Planning White Paper – political update from David McFarlane

Last week David was lucky enough to attend a private political briefing on the Planning White Paper, and an online conference at which Joanna Averley, Chief Planner at MHCLG was one of the guest speakers. The following points were made:

MHCLG are reading 44,000 consultation responses to the white paper. Consultation is the start of the process, and reforms in a future planning bill need to be practically implementable. In early 2021, MHCLG will embark on new workstreams to tighten the proposed planning reforms into workable legislation.
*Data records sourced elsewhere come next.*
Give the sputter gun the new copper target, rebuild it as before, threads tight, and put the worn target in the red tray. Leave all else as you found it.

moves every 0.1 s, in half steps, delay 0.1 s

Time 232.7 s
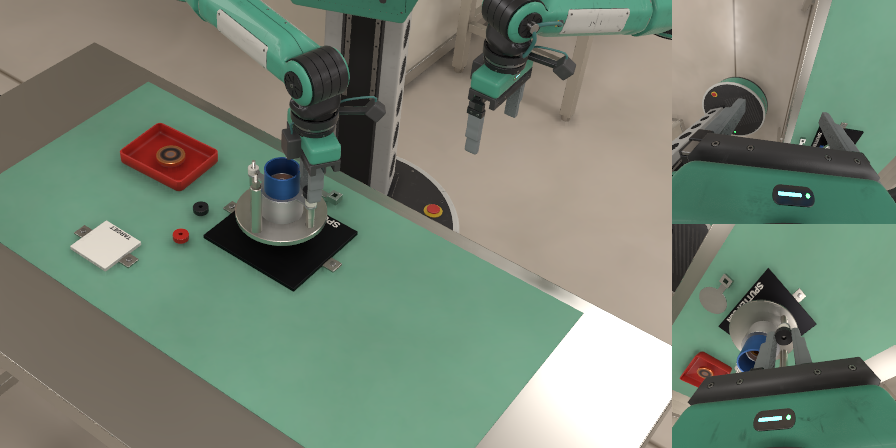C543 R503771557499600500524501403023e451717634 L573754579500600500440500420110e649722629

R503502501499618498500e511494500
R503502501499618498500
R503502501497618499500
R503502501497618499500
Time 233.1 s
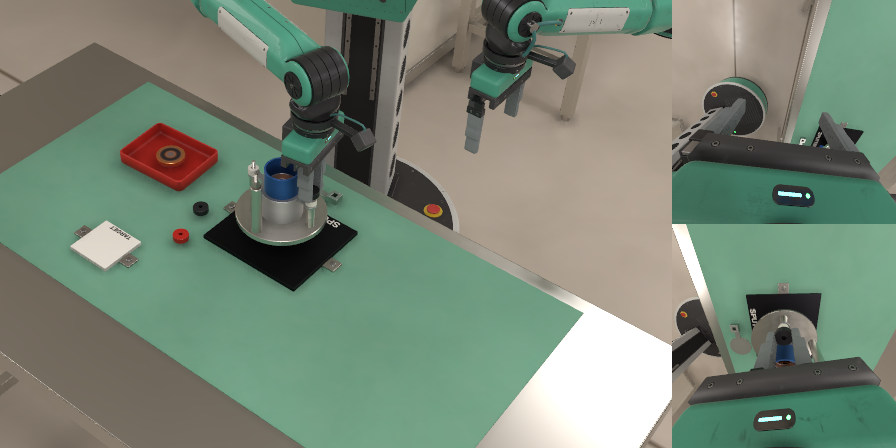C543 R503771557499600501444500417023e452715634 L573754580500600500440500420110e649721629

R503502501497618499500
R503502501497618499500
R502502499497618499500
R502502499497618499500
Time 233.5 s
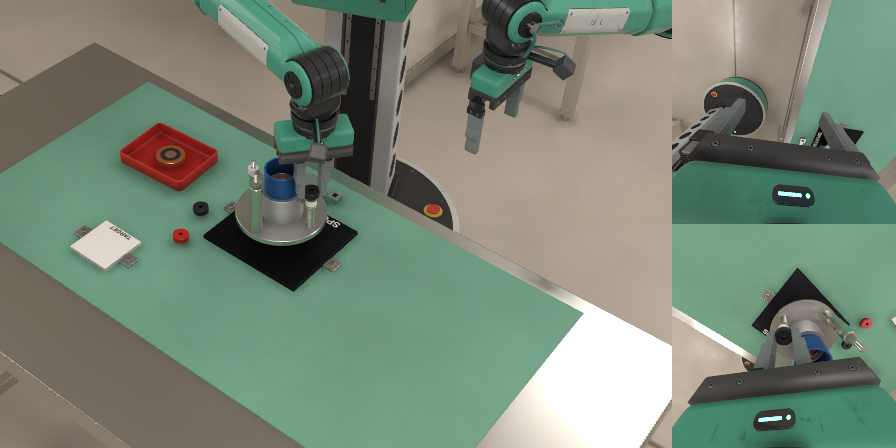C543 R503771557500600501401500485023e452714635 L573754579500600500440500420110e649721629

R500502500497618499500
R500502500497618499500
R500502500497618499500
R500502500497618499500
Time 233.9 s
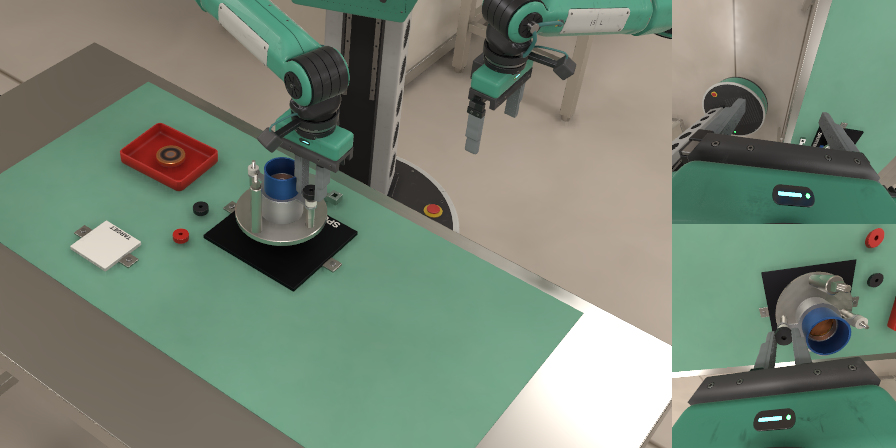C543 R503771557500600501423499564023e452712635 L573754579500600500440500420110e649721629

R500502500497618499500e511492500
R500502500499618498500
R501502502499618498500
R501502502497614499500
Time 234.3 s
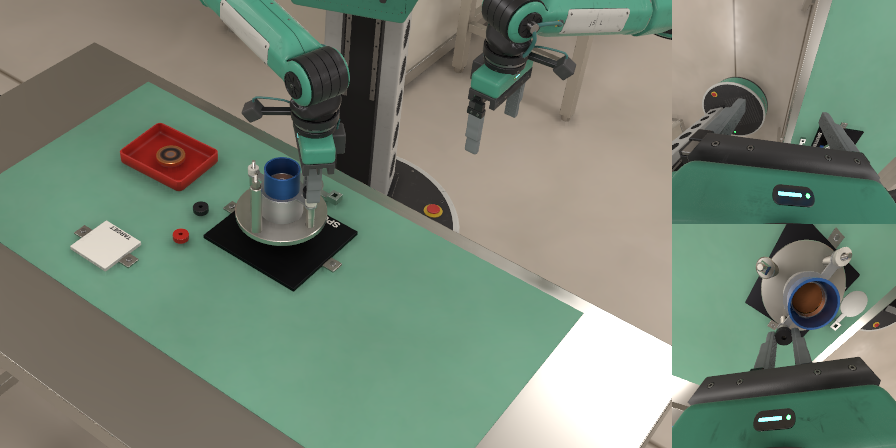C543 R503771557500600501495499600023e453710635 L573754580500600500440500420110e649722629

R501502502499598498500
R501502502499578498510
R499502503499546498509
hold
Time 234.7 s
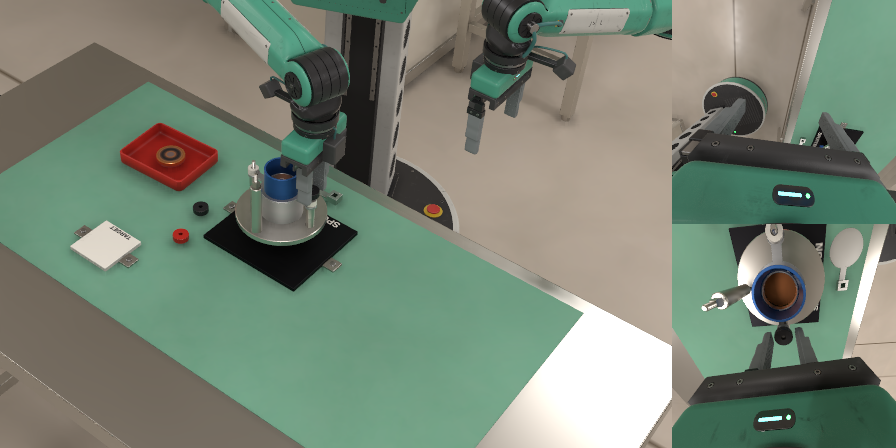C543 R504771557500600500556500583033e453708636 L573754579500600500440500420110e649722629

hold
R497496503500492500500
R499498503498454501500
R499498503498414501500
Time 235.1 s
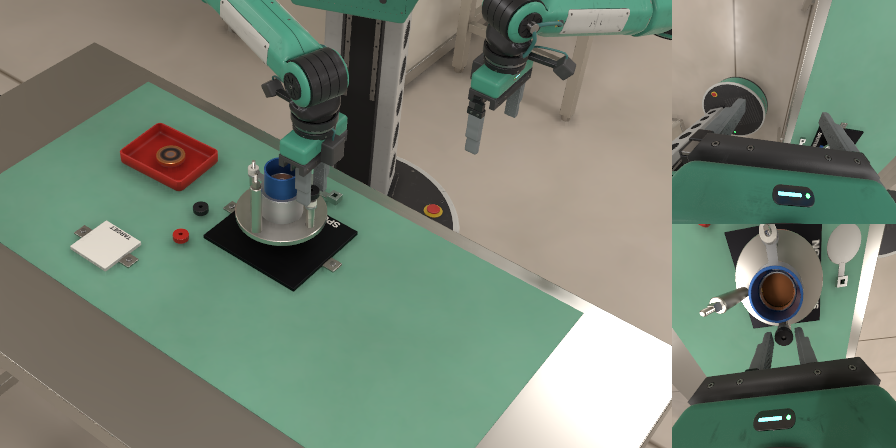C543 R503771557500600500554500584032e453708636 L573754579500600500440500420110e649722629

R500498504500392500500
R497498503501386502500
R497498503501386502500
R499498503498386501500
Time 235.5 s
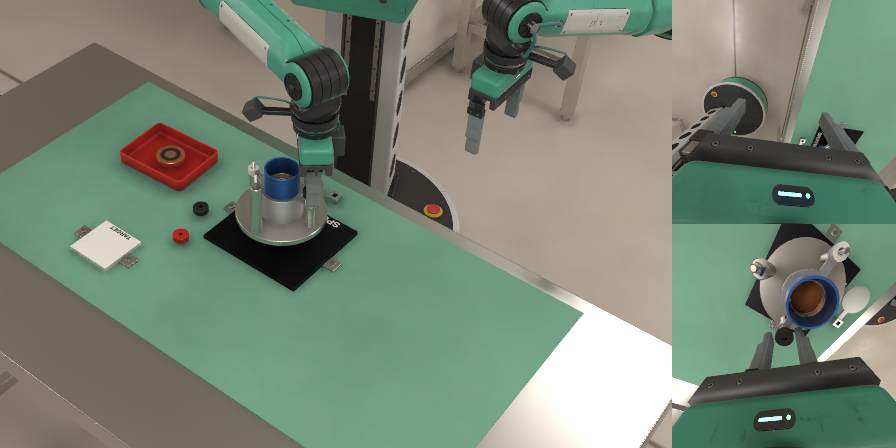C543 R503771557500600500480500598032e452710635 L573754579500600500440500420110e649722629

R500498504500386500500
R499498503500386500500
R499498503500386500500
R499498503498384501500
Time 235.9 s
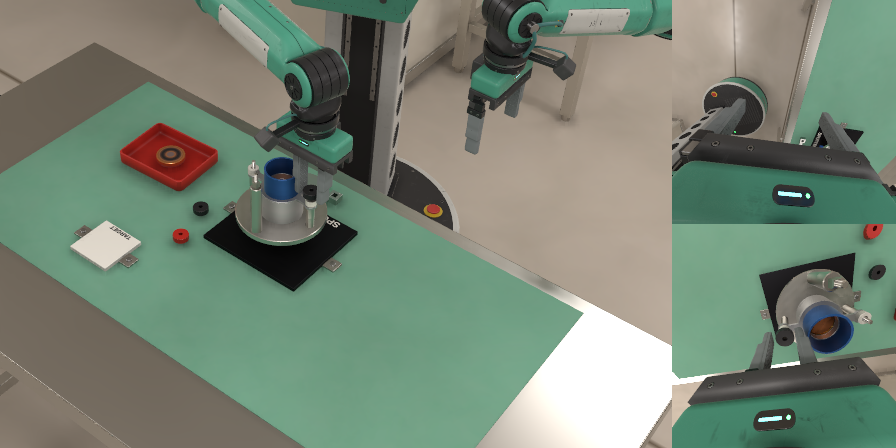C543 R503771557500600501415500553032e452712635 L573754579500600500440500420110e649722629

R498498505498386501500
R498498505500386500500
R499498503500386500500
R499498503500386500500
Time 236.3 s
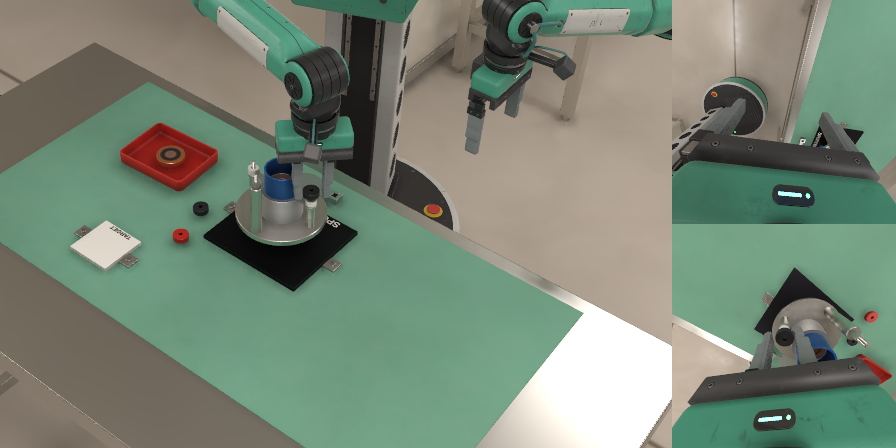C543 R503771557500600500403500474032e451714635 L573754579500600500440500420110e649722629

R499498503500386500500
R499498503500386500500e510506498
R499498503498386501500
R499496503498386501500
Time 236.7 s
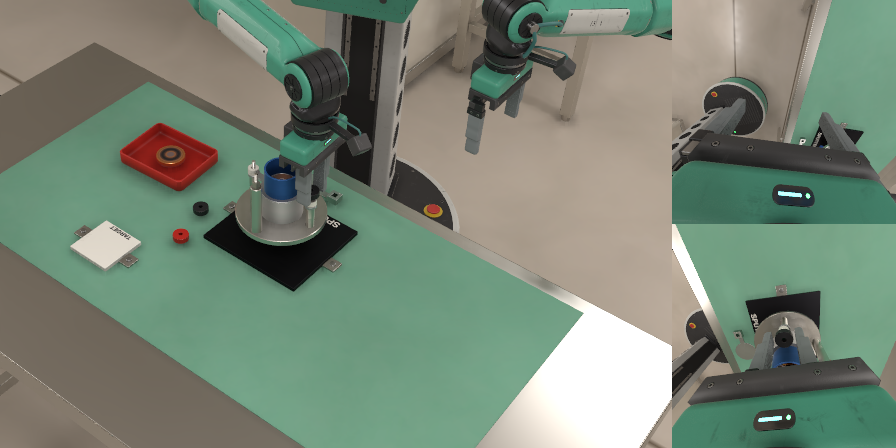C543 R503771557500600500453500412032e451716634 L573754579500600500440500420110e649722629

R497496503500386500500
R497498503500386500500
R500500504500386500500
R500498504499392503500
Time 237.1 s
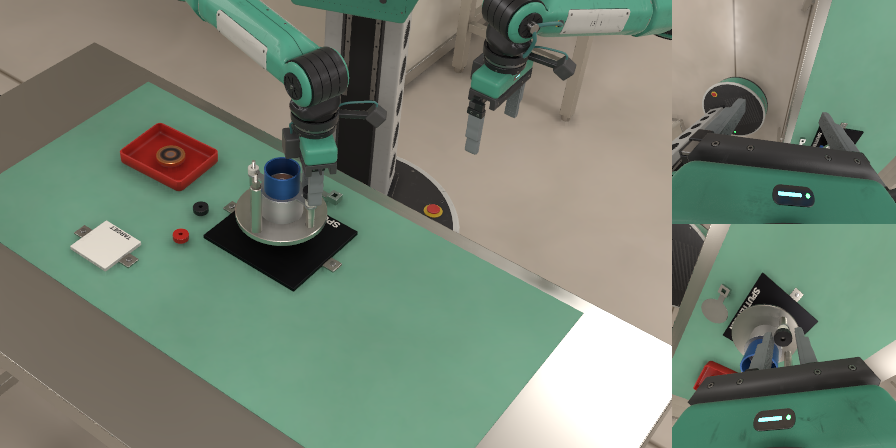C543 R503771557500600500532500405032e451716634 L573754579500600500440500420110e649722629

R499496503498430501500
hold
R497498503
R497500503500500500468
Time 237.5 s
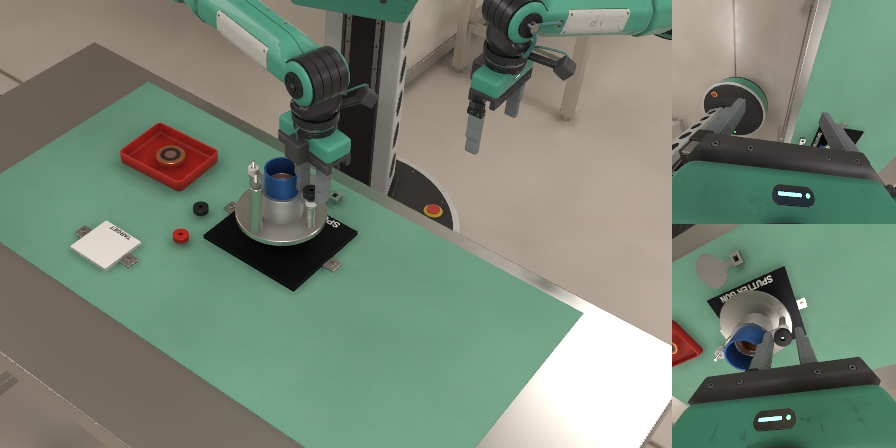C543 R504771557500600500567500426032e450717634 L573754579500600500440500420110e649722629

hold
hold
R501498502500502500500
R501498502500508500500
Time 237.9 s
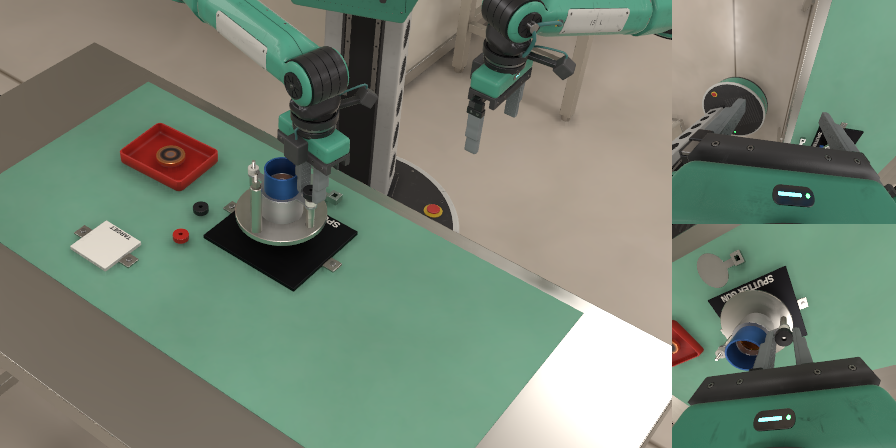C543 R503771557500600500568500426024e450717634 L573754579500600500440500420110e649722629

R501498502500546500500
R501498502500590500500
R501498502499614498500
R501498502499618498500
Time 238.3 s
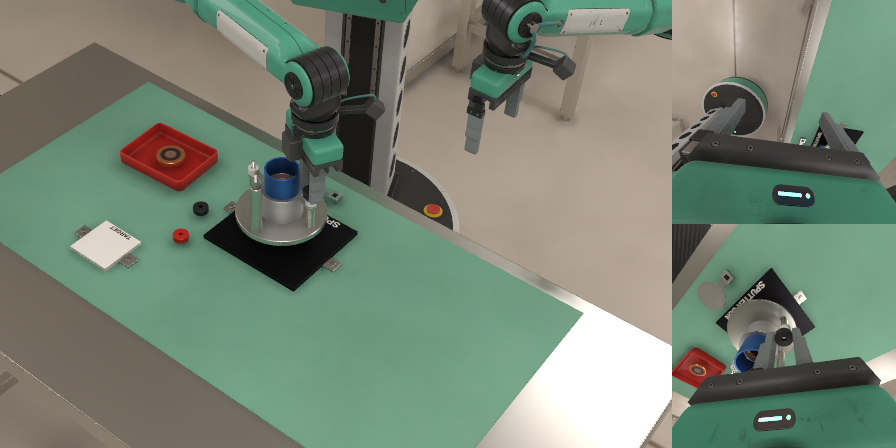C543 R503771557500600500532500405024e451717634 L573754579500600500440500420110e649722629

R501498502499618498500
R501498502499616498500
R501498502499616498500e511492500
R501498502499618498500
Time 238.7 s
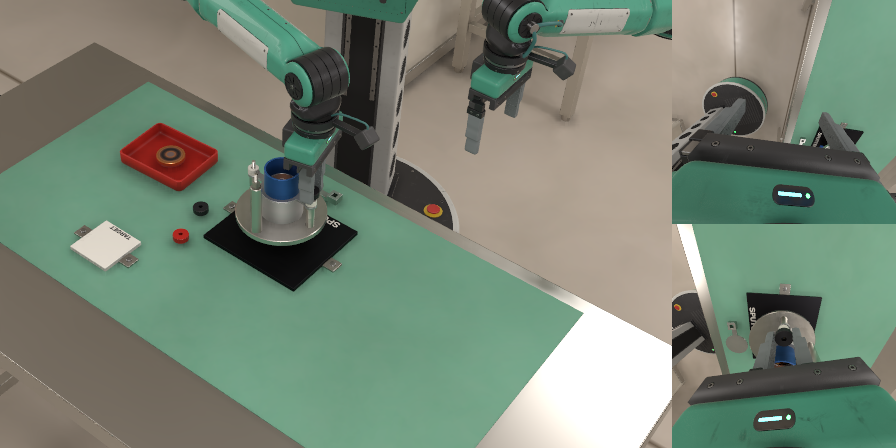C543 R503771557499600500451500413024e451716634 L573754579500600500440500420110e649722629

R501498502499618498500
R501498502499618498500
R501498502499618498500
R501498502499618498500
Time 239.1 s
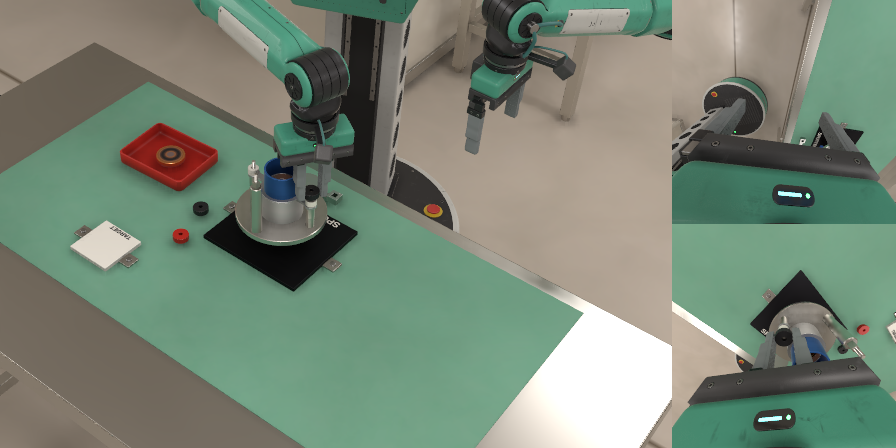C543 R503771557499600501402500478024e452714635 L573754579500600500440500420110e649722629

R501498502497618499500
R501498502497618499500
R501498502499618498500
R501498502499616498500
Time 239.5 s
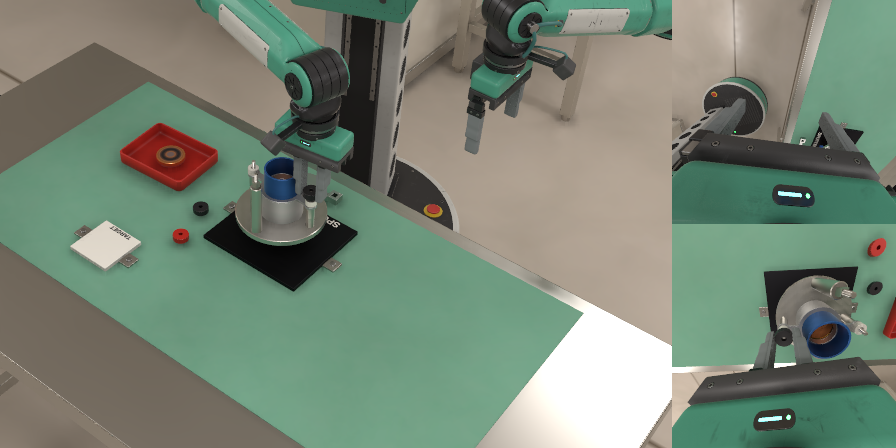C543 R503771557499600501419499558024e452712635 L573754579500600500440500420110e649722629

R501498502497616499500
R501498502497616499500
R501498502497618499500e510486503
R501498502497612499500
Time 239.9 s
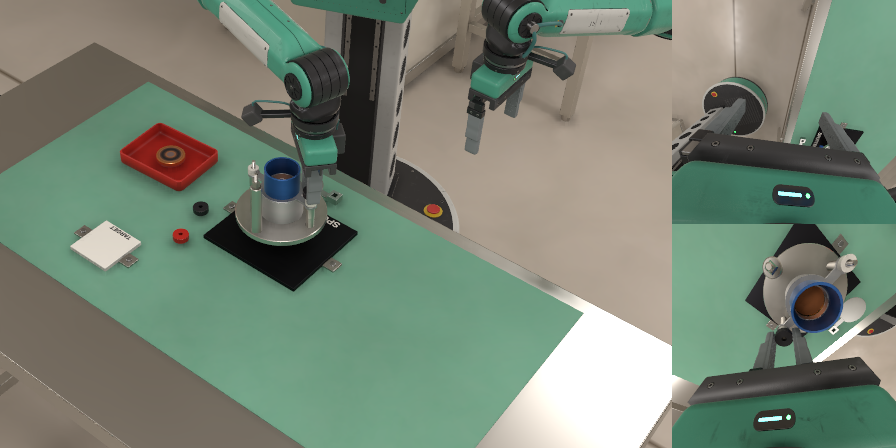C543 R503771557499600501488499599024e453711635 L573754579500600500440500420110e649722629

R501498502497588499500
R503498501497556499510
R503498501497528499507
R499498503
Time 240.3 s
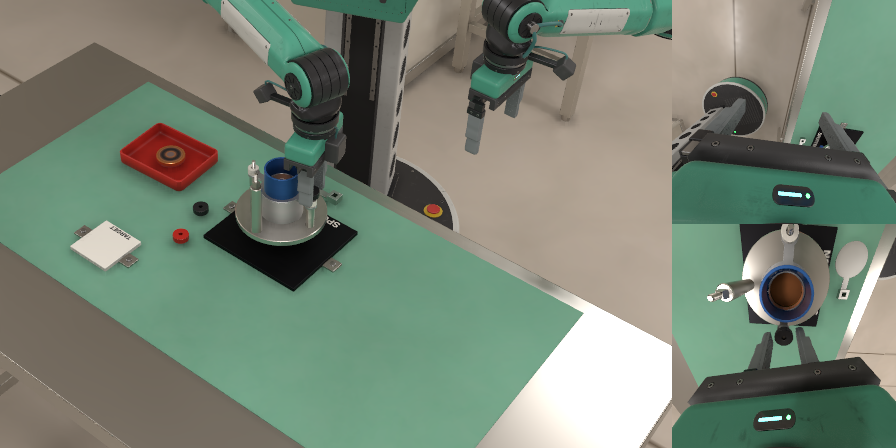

No date was given as to when the planning bill could begin to progress through Parliament. However, early indicators are that this could be after the May 2021 local elections, and when Leader of the House of Commons Jacob Rees Mogg MP can schedule the legislation. Significant interest in the planning bill is forecast from members of the House of Lords. Joanna mentioned ‘a number of years’ before any proposed planning legislation was implementable in full.

The current planning system has significant challenges, with only 2% of local people engaging in a planning application, and 1% in local plan making. MHCLG want to make the system faster and more engaging, by digitalising plan making, making 3D maps of communities, and streamlining a new digital planning process with easier navigation.

An integral part of the white paper is to create better communities for tomorrow. Local communities need more say, and it is hoped design codes and pattern books will lead to more community buy-in for new housing.

Government is keen to ensure there is no hiatus in the current planning process, whilst MHCLG refine and bring forward their revised proposals; MHCLG are keen to avoid a long transition and period of ‘wait and see’.

It is hoped that planning departments of the future will be filled with strategists rather than administrators. It was suggested under resourcing would be addressed by attracting a new cadre of strategist into the profession, whilst retaining the existing skills base.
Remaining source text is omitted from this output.